Company legal 3 April, 2023

All you need to know about Dutch works councils.

Ondernemingsraad
Crowe Peak/ Knowledge Hub/ Company legal/

All you need to know about Dutch works councils.

Know what the works council does, and what to do with it.

Many organizations operating in the Netherlands are not familiar with the powers of Dutch works councils (Dutch: “ondernemingsraad” or “OR”). This can lead to nasty surprises. For example, if the OR was not asked for consent for the new GPS tracking system, which leads to the investment made having to be reversed. The list of subjects where “you must consult the works council”, is quite long. Is your organization aware of this?  

The works council: An introduction

First, what exactly is a works council in the Netherlands? And what are its main functions? A works council (Dutch: ondernemingsraad” or “OR”) is a formal consultative body within a company or organization who holds the task to represent the interests of employees. As such, a works council is an important means of employee participation. It aims to improve working conditions and represent employees in company decision-making.  

Dutch works councils are composed of elected employees who represent the interests of the workforce.
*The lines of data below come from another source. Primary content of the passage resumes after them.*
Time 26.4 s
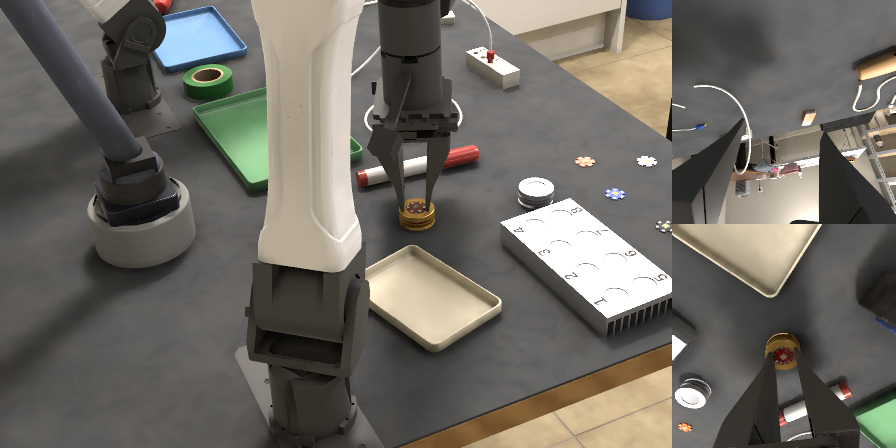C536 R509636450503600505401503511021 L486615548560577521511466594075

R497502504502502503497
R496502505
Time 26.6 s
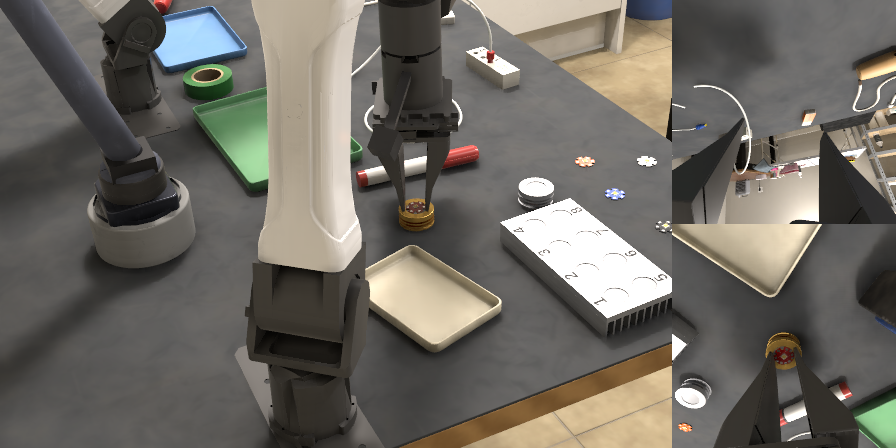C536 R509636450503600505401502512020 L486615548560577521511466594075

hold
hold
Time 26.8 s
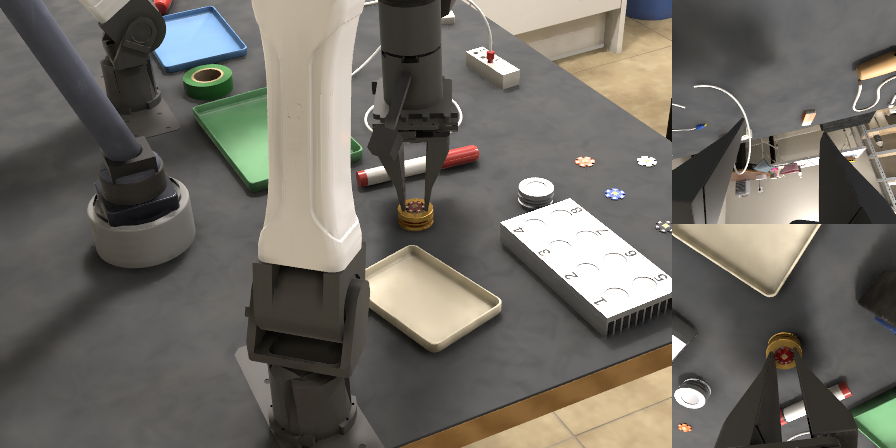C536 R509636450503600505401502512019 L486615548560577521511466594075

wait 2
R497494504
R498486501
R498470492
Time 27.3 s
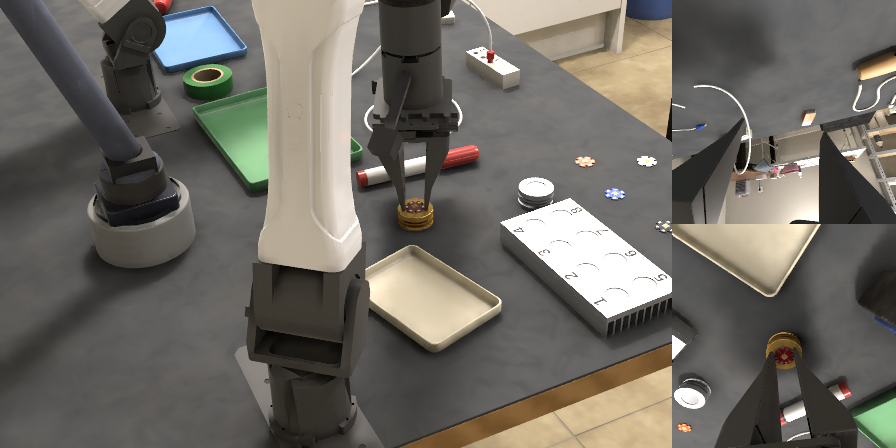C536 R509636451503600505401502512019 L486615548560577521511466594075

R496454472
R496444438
They have a legal power to give advice and to give consent on important decisions of their employer. These decisions can relate to, for example, the reorganization of a department or changes in working conditions.  

A well-functioning works council can contribute to better cooperation between employer and employees. It can also ensure a higher level of employee involvement and the improvement of working conditions. By actively participating in decision-making, employees can have their voices heard and influence the course of events within the company.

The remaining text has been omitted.